The Book of Ezekiel

Ezekiel's visions — the valley of dry bones, the glory of God, the new temple — speak of judgment, restoration, and a new heart and spirit for God's people.

Testament
Old (48 chapters)
Type
Major Prophet
Author
Ezekiel son of Buzi, a priest taken into exile in Babylon.
Date
Active 593-571 BC, ministering to the exiled community in Babylon.
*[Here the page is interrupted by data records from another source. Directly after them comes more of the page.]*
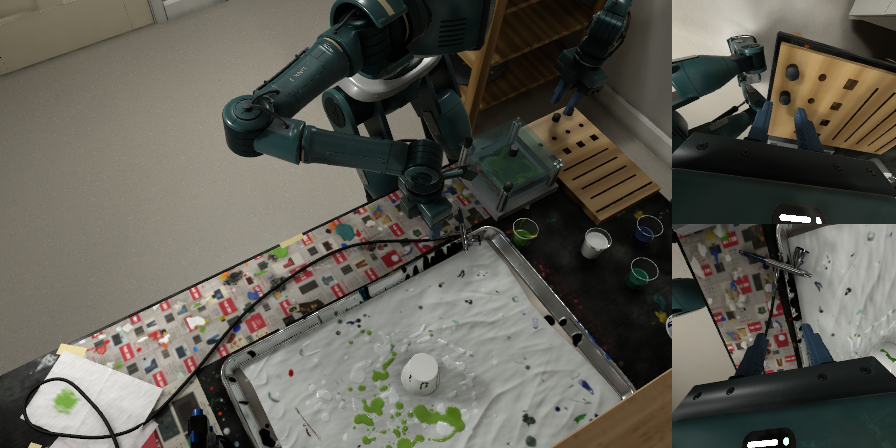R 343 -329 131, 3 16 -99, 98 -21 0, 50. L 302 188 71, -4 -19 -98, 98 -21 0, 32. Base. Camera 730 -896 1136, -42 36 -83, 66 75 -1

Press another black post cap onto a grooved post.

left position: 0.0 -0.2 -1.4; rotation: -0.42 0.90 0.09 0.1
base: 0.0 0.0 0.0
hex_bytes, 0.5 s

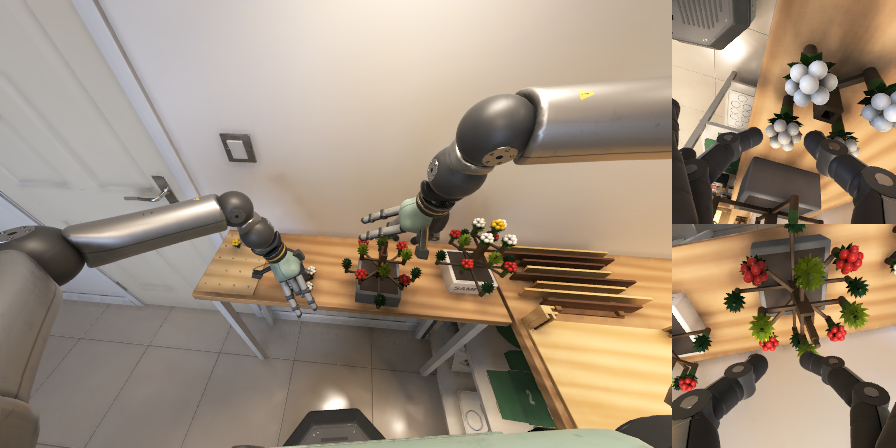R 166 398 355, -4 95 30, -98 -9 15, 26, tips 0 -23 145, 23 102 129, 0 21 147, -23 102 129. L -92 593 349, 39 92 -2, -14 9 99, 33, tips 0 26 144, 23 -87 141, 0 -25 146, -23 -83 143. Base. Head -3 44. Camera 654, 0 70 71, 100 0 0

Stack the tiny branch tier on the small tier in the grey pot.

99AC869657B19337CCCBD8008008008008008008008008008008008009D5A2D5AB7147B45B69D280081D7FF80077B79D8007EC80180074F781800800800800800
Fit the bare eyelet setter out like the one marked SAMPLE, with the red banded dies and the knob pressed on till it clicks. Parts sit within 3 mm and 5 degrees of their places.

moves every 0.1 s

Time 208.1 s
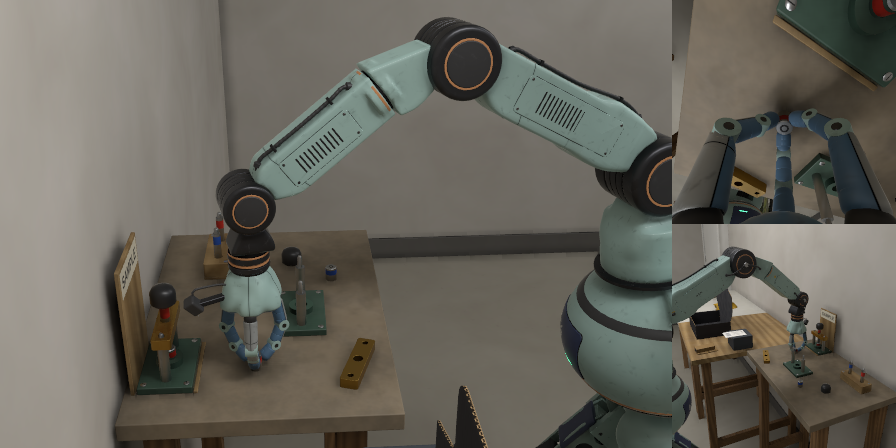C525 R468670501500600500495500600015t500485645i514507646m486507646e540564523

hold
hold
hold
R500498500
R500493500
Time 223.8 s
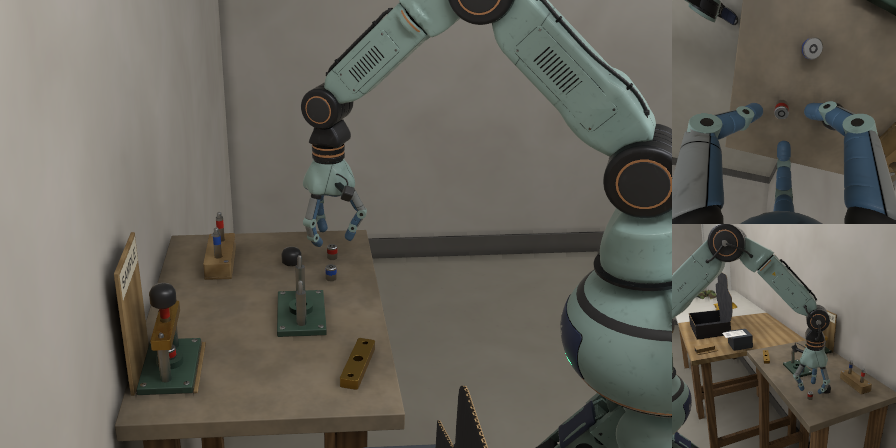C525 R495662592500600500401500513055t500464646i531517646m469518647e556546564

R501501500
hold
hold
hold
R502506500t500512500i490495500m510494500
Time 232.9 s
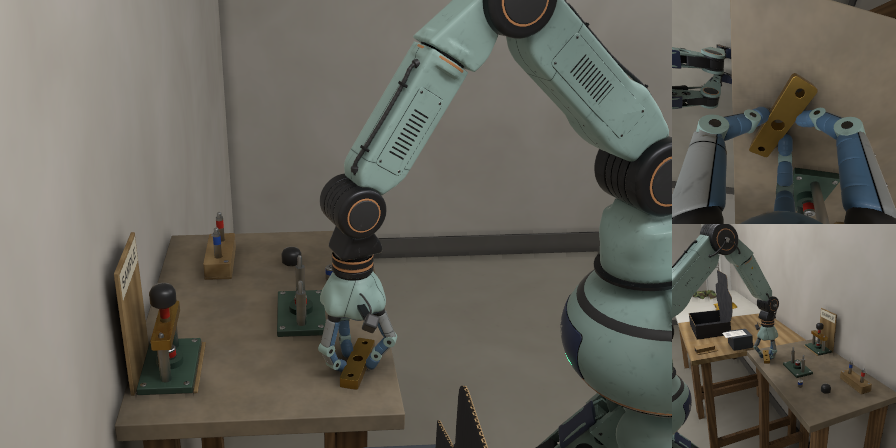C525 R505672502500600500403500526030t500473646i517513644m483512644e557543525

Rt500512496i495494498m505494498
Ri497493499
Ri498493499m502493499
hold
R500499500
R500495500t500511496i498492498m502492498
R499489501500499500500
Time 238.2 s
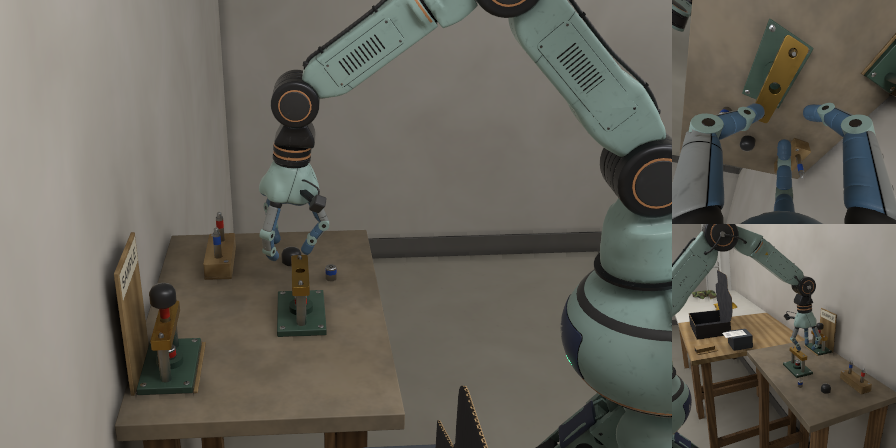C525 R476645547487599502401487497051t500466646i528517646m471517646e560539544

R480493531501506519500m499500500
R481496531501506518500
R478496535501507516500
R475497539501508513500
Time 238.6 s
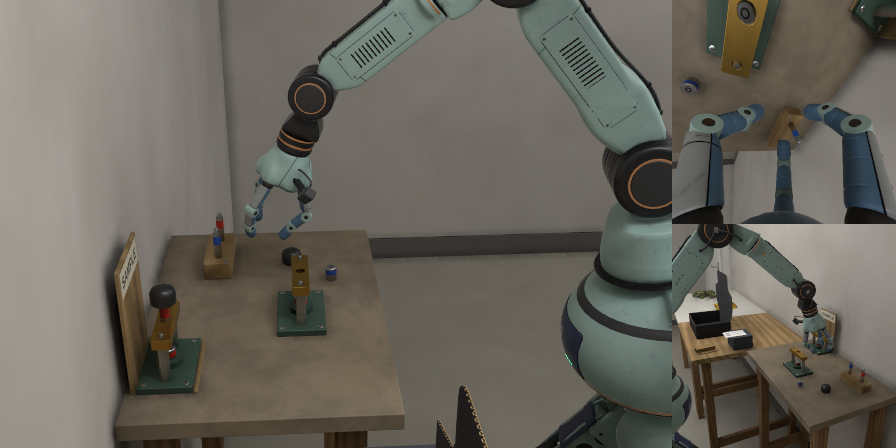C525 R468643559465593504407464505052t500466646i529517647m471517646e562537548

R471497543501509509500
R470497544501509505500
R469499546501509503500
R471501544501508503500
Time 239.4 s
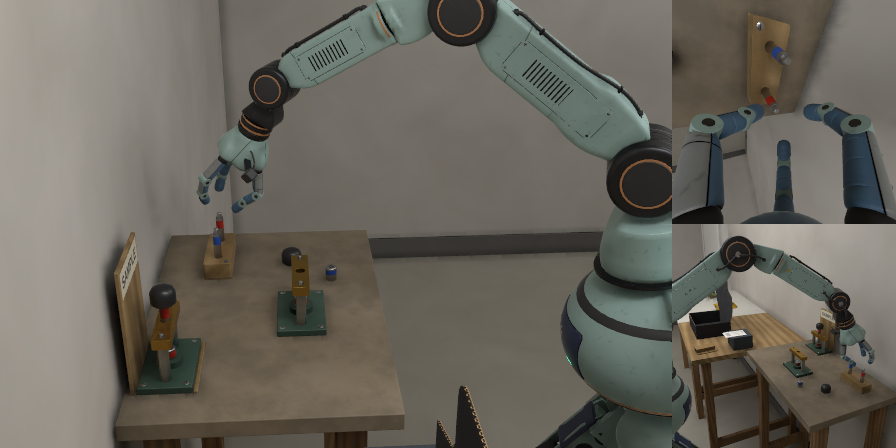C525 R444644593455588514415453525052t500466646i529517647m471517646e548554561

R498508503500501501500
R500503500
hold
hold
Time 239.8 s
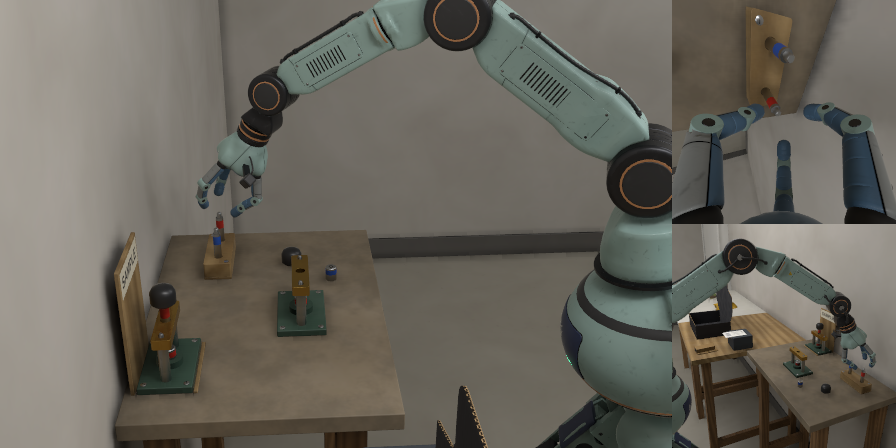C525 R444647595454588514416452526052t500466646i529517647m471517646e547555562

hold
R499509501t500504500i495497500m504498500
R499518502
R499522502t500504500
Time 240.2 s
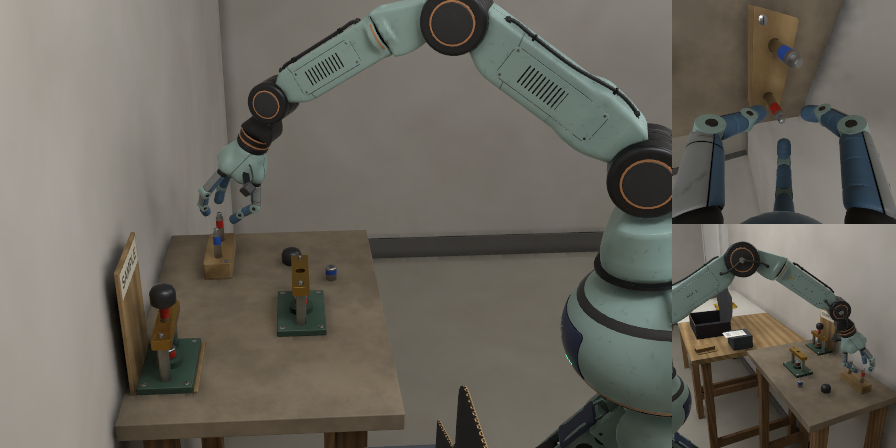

The glory of God on the move

Ezekiel sees God's glory leave the Temple (chapter 10) and return (chapter 43). The message to exiles: God has not stayed behind in Jerusalem; he is with you here, and he will restore his presence in the future.

New heart, new spirit

God promises to take away the heart of stone and give a heart of flesh (36:26). Then in chapter 37, dry bones in a valley come together, stand up, and live again. Both images become Christian shorthand for spiritual rebirth and resurrection.

Key verses (KJV)

“A new heart also will I give you, and a new spirit will I put within you: and I will take away the stony heart out of your flesh, and I will give you an heart of flesh.” — Ezekiel 36:26 (KJV)
“Can these bones live? And I answered, O Lord GOD, thou knowest.” — Ezekiel 37:3 (KJV)
“And the name of the city from that day shall be, The LORD is there.” — Ezekiel 48:35 (KJV)

How to read Ezekiel

Begin with the great set pieces — chapter 1 (the vision of God), 18 (personal responsibility), 36-37 (new heart, dry bones), and 47 (the river from the temple). The detailed temple architecture in 40-48 is heavy on first read; come back to it.